As for Eg. truncata, the scatterplot built by CVA analysis showed a tendency of sample separation (based on axis 2), where the bees from APASJ were alone and all the other bees were partially superimposed. This aggrupation can be explained based on the same feature used to explain the Eg. annectans data. APASJ is the only site that belongs to montane dense ombrophilous forest, which grouped farther away than all the others, which share seasonal semi-deciduous forest phytophysiognomy. The dendrogram showed an aggrupation that had the same pattern observed in Eg. annectans, except for MV, which grouped with EEJ in the dendrogram built by Mahalanobis distance, and with PFBJ in the dendrogram built based on Procrustes distance. In both cases, the sampling locations share the same phytophysiognomy (seasonal semi-deciduous forest). Discriminant analysis and the cross-validation test showed a high rate of correct classifications in sample identification, similar to the large differences observed in the Mahalanobis and Procrustes distances between groups, compared to the Eg. annectans results.

When we analyzed the dendrograms of morphological similarity, built based on the Mahalanobis and Procrustes distances for all samples of the two species, we also found the same aggrupation pattern, and it followed the phytophysiognomy variation observed in the individual analysis. This aggrupation demonstrated an interesting pattern of environmental traceability, as also reported by Mendes et al. (2007) Francisco et al. (2008), Bischoff et al. (2009), and Francoy et al. (2011) for another bee species, who also used geometric morphometrics analysis of wings. A hypothesis to explain the grouping based on phytophysiognomy variation pattern is phenotypic plasticity, which is the capacity of a single genotype to express a range of phenotypes in response to environmental variation (Fordyce 2006).

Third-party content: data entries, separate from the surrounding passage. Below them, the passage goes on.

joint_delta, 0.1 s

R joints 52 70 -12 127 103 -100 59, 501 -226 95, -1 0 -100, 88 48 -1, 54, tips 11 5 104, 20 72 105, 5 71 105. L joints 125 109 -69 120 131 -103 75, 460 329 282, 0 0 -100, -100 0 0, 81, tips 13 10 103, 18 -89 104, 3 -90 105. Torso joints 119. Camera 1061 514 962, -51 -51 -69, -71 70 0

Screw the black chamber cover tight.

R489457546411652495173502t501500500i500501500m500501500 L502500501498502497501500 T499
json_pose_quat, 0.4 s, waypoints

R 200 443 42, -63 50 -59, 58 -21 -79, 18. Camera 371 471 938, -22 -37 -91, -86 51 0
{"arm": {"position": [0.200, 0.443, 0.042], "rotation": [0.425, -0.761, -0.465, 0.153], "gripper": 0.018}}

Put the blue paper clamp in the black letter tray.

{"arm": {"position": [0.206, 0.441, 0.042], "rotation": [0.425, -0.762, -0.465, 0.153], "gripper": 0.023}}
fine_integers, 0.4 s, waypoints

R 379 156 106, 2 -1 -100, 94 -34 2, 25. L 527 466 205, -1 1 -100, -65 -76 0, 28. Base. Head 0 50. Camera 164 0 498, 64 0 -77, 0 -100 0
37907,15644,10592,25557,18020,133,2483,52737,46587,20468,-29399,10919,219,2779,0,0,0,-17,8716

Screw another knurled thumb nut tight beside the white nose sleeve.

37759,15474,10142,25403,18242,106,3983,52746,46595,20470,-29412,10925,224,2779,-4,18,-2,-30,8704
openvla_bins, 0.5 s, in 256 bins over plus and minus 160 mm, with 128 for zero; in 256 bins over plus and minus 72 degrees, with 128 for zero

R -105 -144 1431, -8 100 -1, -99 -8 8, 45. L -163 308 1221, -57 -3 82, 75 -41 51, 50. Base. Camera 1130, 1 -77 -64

Phenotypic plasticity is common in insects and it is often highly adaptive (Whitman and Agrawal 2009).

Based on our data, forest fragmentation may not pose a problem for Eg. annectans and Eg. truncata based on an absence of population structure and similarity among the samples from the different sites. The tendency of samples to group by phytophysiognomy could be explained by phenotypic plasticity; according to Via et al. (1995), when environments within the range of a species differ, it may be unlikely that any single phenotype will confer high fitness in all situations. In this case, a change in a phenotype influenced by environment can result in increased environmental tolerance. Phenotypic plasticity could explain adaptation to heterogeneous environments.